September 1913 Study Guide

"September 1913" is one of the best-known works by the twentieth-century Irish poet W.B. Yeats. It was written on the occasion of the 1913 Dublin lock-out dispute between Dublin's workers and the merchants and shopkeepers who made up the city's middle class. In the poem, Yeats skewers that middle class, accusing them of complacency and shortsightedness. Alluding to a number of self-sacrificing nationalist and separatist figures throughout Irish history, among them Yeats's own contemporary John O'Leary and the eighteenth-century group United Irishmen, Yeats argues that middle-class Dubliners of his own time have betrayed the promise of Irish independence and "Romantic Ireland."

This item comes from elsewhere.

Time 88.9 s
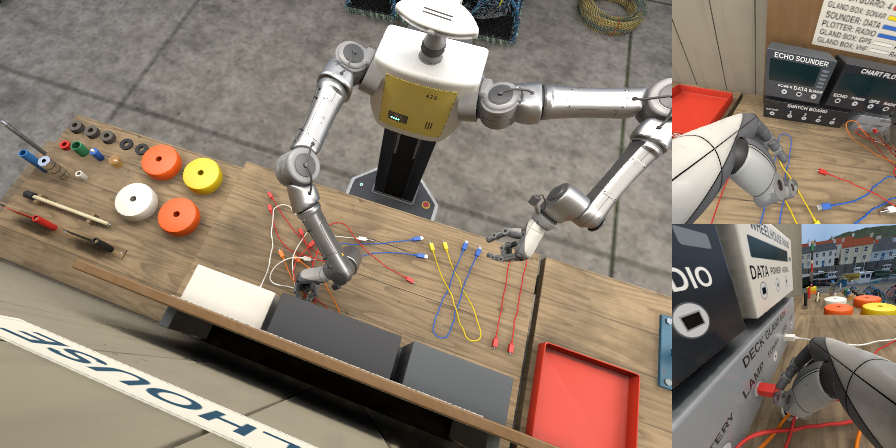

The poem consists of four eight-line stanzas, or octaves, written in iambic tetrameter. Each octave contains an ABABCDCD rhyme scheme, with an identical or near-identical refrain repeated at the close of each stanza. In the refrain, the speaker claims that the dream of "Romantic Ireland" is dead, as is the separatist John O'Leary. The poem's tone is bitter and caustic, and Yeats makes heavy use of verbal irony to show his speaker's blend of sadness and contempt at the state of Irish nationhood.

Despite the accusations leveled at other members of the Irish public, the poem ultimately serves as a rallying cry, encouraging national unity across class and religious differences, and expressing impatience at those who, in the speaker's eyes, betray or compromise that unity.